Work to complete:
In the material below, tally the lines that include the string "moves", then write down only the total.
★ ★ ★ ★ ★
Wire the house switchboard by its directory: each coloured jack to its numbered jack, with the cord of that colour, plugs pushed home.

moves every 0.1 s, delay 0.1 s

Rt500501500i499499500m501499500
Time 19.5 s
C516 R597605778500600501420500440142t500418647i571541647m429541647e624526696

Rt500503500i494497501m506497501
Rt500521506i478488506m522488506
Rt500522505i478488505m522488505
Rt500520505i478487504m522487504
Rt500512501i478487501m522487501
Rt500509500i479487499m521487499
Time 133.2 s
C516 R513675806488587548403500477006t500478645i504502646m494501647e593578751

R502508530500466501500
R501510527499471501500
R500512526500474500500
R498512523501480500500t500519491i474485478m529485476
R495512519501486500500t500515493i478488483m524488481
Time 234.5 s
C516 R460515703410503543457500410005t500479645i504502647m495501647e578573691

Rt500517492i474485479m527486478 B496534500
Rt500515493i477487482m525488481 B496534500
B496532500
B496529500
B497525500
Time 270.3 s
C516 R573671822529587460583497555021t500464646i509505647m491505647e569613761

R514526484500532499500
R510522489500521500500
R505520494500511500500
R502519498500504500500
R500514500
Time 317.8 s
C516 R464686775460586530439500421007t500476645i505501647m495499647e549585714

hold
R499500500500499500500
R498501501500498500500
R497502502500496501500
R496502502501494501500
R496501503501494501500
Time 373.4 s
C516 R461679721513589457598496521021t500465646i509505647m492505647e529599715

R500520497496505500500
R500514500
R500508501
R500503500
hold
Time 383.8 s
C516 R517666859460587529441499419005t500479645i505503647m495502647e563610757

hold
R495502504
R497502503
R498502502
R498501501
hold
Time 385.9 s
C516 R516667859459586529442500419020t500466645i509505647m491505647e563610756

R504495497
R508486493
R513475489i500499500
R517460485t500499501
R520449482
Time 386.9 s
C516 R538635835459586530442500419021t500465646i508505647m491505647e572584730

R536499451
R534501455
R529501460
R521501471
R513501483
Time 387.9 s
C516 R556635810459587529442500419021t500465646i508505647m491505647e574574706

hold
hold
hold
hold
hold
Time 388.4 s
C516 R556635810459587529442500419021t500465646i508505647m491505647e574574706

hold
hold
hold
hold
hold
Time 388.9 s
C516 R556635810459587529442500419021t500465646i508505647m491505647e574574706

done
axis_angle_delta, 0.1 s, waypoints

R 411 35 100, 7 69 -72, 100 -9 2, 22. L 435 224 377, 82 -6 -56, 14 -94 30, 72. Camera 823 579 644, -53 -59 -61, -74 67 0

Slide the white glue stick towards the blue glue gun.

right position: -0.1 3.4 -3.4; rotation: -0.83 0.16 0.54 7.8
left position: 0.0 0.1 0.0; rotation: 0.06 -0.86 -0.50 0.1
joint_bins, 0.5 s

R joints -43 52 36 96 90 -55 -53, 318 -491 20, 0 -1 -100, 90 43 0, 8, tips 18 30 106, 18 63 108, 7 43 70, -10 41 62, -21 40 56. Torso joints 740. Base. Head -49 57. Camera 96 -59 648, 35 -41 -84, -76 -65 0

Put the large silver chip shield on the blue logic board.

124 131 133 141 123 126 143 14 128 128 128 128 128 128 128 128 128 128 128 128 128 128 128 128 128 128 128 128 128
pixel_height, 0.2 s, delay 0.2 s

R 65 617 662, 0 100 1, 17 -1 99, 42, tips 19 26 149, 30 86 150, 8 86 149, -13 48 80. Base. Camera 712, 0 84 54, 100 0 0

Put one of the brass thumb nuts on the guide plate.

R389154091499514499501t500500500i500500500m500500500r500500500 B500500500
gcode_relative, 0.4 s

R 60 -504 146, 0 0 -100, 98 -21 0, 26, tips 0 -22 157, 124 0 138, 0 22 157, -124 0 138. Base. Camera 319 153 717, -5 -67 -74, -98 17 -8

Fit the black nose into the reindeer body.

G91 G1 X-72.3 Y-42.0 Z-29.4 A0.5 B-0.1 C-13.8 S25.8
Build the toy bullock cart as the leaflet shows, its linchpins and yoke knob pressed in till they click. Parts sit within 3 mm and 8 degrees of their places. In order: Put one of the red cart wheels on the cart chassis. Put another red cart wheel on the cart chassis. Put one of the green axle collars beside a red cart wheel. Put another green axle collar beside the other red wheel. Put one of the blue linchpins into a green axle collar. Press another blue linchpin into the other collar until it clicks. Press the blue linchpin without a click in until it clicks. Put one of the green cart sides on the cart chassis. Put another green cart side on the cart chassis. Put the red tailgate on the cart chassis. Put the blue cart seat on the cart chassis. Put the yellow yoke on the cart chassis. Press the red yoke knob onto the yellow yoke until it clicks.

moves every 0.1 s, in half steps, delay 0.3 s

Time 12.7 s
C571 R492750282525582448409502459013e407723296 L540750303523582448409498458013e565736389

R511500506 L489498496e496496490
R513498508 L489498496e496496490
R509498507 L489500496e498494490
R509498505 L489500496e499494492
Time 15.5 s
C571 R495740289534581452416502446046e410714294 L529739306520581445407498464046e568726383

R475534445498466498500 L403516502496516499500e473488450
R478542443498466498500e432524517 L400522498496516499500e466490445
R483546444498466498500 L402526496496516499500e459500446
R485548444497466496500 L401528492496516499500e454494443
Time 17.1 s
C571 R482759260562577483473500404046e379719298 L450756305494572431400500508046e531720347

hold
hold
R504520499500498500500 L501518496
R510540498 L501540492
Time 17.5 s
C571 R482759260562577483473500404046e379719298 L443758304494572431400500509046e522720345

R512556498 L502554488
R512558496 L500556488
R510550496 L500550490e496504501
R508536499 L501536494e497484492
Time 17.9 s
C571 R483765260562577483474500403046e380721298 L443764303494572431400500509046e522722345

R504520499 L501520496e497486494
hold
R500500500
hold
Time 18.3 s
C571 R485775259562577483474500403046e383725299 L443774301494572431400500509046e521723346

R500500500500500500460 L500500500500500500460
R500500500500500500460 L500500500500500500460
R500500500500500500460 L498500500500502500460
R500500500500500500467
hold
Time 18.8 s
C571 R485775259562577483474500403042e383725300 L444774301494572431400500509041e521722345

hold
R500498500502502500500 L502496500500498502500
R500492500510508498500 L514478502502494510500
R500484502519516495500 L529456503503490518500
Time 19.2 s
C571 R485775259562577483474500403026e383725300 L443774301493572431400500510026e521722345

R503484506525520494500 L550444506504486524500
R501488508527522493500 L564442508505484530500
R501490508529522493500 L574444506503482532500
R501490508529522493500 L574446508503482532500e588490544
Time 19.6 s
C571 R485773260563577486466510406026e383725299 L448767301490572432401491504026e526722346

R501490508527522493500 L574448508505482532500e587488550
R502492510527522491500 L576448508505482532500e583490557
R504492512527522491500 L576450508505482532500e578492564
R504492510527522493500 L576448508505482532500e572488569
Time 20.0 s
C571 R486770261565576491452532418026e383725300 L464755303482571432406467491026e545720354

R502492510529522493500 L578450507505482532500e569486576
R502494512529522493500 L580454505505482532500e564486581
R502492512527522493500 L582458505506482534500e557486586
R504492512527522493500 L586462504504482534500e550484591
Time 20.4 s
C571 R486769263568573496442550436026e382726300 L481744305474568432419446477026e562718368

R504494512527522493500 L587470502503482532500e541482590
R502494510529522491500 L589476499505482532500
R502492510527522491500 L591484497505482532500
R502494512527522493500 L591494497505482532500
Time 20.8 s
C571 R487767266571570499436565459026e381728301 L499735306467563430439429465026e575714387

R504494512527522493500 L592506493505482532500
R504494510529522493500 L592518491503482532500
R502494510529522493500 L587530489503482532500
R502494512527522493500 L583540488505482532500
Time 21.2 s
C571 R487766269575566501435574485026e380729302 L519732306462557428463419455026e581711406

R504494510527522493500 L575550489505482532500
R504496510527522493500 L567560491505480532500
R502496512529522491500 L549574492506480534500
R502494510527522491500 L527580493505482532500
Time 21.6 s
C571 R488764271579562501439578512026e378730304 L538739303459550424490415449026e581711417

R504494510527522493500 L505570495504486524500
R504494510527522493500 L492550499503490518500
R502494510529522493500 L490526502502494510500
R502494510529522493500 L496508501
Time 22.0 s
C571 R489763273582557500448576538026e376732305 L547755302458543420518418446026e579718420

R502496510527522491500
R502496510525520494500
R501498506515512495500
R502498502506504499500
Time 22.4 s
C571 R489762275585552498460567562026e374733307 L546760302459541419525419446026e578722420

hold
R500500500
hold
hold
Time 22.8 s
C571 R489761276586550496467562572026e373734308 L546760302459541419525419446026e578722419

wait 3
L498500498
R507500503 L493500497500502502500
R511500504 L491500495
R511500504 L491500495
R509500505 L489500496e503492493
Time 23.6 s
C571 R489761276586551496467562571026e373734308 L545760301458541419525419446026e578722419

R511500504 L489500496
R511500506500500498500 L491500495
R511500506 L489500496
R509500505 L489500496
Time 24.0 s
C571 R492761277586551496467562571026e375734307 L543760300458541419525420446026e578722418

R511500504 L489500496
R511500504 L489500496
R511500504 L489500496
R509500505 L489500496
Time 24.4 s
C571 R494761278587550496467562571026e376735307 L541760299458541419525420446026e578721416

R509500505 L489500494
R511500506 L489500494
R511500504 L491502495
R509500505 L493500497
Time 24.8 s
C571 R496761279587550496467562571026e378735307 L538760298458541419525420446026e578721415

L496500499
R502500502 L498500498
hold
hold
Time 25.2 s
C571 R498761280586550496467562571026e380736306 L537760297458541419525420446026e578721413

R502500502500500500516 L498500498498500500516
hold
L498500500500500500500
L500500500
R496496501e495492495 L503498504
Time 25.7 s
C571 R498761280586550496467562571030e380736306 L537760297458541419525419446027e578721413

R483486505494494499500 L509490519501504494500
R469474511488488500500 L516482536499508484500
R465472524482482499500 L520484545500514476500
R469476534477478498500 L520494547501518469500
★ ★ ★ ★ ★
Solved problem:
2